Although it was a federal project, and Corcoran Jennison was the only bidder, the Boston Housing Authority was in no hurry to have public housing units demolished, even with the promise of new and improved housing stock. “Nobody wanted to touch it,” Corcoran recalled.
When Corcoran revisited the issue with the US Department of Housing and Urban Development, he got the go-ahead and Corcoran Jennison worked with Geiger Gibson and architects on the design. Ground was broken in March 1989, with a brick from the original health center placed in the foundation of the new building, which opened in 1990.
“Columbia Point has been in the forefront of not only providing quality, affordable health care, but is also instrumental in assisting the community to adapt to the challenging demands of ethnic, racial and economic diversity,” noted Ray Flynn, at the time the mayor of Boston. “Columbia Point has been a vital strand in the fabric of Boston social life.”
The new health center was part of a sweeping overhaul of public housing on Columbia Point, which was rebranded as Harbor Point in 1990.
Most of the buildings in the original project were demolished; the others were completely renovated. Columbia Point went from being a highly undesirable neighborhood to a sought-after destination. Today, there are 1,283 units – 400 public housing and 883 market rate.
“This is the safest place in the city to live,” said Murielle Rue, a nearly 60-year resident.
A new health dynamic
With the change in housing stock on Columbia Point came a significant change in demographics. Fewer low-income residents on Columbia Point meant fewer people inclined to take advantage of the services offered by the health center. The key to Harbor Health Services’ long-term survival has been a willingness to adapt to the needs of the community.

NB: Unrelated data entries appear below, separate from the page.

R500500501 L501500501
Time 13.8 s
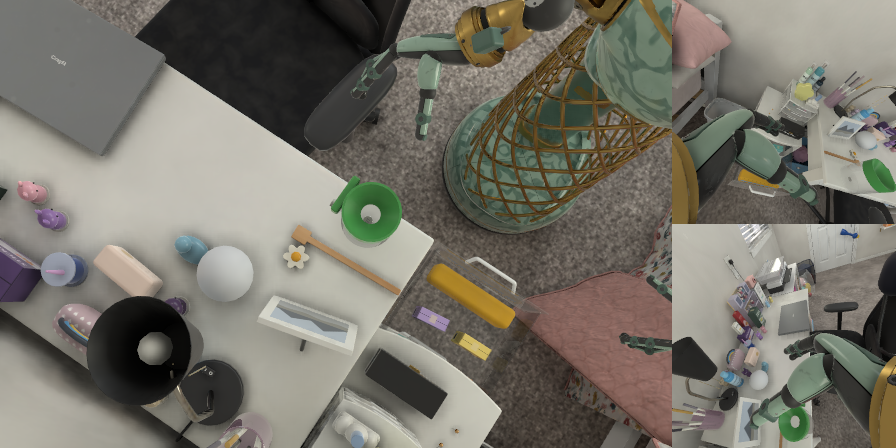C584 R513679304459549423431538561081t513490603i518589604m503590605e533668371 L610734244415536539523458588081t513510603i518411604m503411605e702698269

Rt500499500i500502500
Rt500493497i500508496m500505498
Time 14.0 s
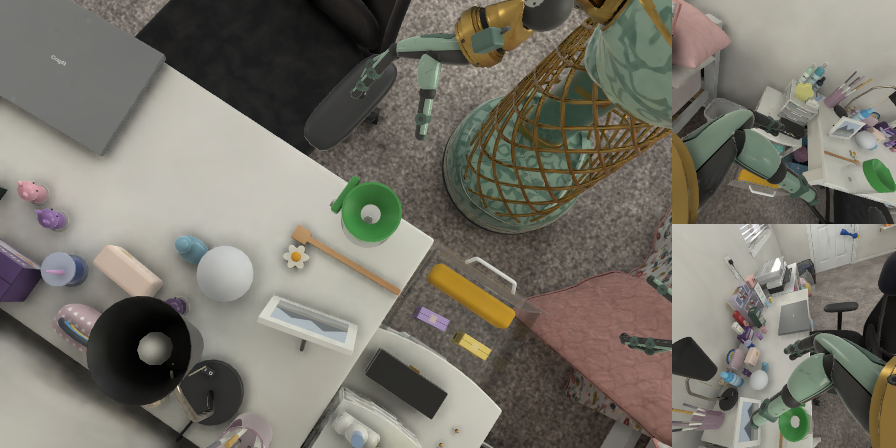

Over the last three decades, Harbor Health has grown to be one of the state’s largest and most diversified community health agencies. The agency developed the Elder Service Plan, a program for frail elders at risk of nursing home admission, in 1996. In 2000, it the Ellen Jones Community Dental Center in Harwich. A full-service community health center was opened in Hyannis in 2003. And, in 2014, as part of the national expansion of the community health center program and the passage of the Affordable Care Act, a fifth center was opened in Plymouth. HHS also operates three Women and Infant Children (WIC) programs in Dorchester. The Neponset Health Center collaborates with Steward Carney Hospital on treatment and prevention of infectious diseases such as HIV and Hepatitis C.
Turning 50 is worthy of celebration for any organization, but it is especially gratifying for the Geiger Gibson Community Health Center to reach the milestone, considering the obstacles it has overcome to get there and the role it has played in the history of health care in the life of a Boston neighborhood and across the country.
“Geiger Gibson is part of this community,” said Murielle Rue. “It always will be.” And as it should be, for this is where it all began.